Limitations & Future Work

  • Omission of intrinsics: The authors acknowledge they do not track intrinsics (especially focal length). In MAN TruckScenes, fine-tuning focal length significantly improved accuracy for some sequences, but this was not stably reproducible. tracking focal length alongside the essential matrix is a future direction.
  • Inherent difficulty of Y-rotation observation: In scenarios with large vertical FoV, low resolution, or distant views (highways), Ry accuracy is significantly weaker than X/Z (by ~5x) and impacts depth most heavily; this is difficult to solve fundamentally within the method.
  • Translation only to direction: Baseline scale must be restored using a reference to compare MAE with GT, as absolute scale is unobservable (inherent to epipolar geometry).
  • Reliance on a good reference starting point \(\mathbf{E}^{\text{ref}}\): The method is designed to "track drift." If the initial offline calibration is severely flawed (e.g., KITTI intrinsics), external recalibration is required to be effective.
  • Synthetic data reliance: CARLA–Drift is synthetic; real datasets with ground truth decalibration for tracking remain scarce, limiting the evaluation of real-world absolute accuracy.
  • vs Camera Pose Estimation (PoseNet [19] / Orientation Learning [3] / Rockwell [27]): These are mostly single-image 6-DoF regressions for offline use.
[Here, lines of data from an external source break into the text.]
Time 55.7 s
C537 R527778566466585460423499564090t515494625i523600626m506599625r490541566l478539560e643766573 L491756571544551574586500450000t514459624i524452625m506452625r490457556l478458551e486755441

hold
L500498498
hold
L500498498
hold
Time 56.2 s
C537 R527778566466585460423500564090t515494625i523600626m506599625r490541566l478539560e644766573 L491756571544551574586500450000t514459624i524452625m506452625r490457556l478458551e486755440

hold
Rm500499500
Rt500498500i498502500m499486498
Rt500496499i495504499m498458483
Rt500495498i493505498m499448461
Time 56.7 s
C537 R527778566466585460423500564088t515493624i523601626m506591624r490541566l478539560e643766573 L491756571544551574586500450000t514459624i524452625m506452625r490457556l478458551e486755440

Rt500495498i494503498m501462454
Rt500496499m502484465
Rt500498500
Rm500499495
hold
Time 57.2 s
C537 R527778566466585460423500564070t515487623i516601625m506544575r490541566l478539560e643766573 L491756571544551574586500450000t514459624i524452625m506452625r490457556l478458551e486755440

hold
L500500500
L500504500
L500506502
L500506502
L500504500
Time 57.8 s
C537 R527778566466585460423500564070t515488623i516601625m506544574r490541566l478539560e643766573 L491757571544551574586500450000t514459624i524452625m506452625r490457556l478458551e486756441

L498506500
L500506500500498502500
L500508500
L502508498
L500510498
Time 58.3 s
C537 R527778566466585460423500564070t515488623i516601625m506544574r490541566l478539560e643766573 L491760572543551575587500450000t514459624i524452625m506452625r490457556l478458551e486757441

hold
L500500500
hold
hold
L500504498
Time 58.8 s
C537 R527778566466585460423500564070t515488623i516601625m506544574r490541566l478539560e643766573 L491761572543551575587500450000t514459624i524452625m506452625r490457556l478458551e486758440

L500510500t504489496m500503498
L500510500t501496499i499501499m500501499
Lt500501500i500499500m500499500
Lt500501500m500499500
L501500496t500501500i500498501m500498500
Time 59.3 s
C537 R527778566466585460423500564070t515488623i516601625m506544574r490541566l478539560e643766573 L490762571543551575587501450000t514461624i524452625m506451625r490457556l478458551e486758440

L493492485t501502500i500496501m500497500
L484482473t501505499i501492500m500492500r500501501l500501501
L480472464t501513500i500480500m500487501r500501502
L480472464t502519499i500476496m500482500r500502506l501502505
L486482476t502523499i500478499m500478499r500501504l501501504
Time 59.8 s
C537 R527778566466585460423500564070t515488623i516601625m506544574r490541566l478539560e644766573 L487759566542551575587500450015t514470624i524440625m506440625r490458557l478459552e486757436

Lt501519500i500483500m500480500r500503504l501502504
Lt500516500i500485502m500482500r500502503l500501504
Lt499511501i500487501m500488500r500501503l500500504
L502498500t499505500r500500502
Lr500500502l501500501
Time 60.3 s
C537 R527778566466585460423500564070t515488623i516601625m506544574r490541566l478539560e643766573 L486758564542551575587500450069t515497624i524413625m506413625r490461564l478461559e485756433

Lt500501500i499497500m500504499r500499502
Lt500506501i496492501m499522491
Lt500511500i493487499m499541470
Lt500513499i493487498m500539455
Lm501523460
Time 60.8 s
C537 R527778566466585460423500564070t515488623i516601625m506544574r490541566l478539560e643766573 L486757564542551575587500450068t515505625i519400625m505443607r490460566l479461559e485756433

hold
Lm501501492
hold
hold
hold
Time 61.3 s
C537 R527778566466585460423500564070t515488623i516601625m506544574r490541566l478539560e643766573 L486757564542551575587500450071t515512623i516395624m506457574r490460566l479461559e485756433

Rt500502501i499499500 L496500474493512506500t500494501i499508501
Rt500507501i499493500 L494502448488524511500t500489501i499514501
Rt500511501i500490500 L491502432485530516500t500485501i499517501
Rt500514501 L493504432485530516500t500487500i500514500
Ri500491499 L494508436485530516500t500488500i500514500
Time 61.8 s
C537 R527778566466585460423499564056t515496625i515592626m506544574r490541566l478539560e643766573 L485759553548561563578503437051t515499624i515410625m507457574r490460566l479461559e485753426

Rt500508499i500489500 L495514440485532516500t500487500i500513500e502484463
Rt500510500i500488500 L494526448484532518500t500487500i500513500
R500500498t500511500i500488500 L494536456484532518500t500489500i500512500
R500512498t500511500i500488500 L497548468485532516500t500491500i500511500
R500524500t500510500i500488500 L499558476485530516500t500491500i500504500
Pose regression is too coarse for stereo calibration and ignores stereo geometric consistency. TESO focuses on online tracking, optimizing geometric constraints on the essential manifold to reach sub-degree precision.
  • vs Online Stereo Calibration (Dang [7] iEKF / SOFT2 [5] point-to-epipolar line / Kumar [21] learned rectification / Gong [15] semi-dense matching+RANSAC+LM): These obtain robustness through "better features/estimators" or trained models. TESO robustifies the loss function itself (kernelized error), remaining training-free and RANSAC-free, matching learning SOTA on CARLA–FlowGuided without neural networks.
  • vs Schaul et al. [29] Adaptive Stochastic Optimization: TESO adapts this general optimizer for tracking non-stationary calibration parameters on the essential manifold, utilizing its learning rate/memory adaptation to handle small-batch informational fluctuations.
  • Insight: The combination of "softening matches with kernel correlation + stochastic optimization with adaptive step size on a manifold" can be transferred to any online, non-stationary geometric parameter tracking problem containing outliers (e.g., LiDAR-camera online calibration, IMU extrinsic tracking).

Rating

  • Novelty: ⭐⭐⭐⭐ New perspective (robustness in loss rather than estimator), clever combination, though kernel correlation and adaptive optimization are borrowed from existing work.
  • Experimental Thoroughness: ⭐⭐⭐⭐ Multi-metric evaluation on four datasets, including real large-baseline trucks and comparison with learning SOTA; lacks a standard component-wise ablation table.
  • Writing Quality: ⭐⭐⭐⭐ Logic from motivation to method to experiment is clear; formulas are complete; diagnostic analysis (KITTI intrinsics) is highly persuasive.
  • Value: ⭐⭐⭐⭐ Lightweight and training-free, suitable for low-cost hardware/ASIC; high practical value for autonomous driving online calibration.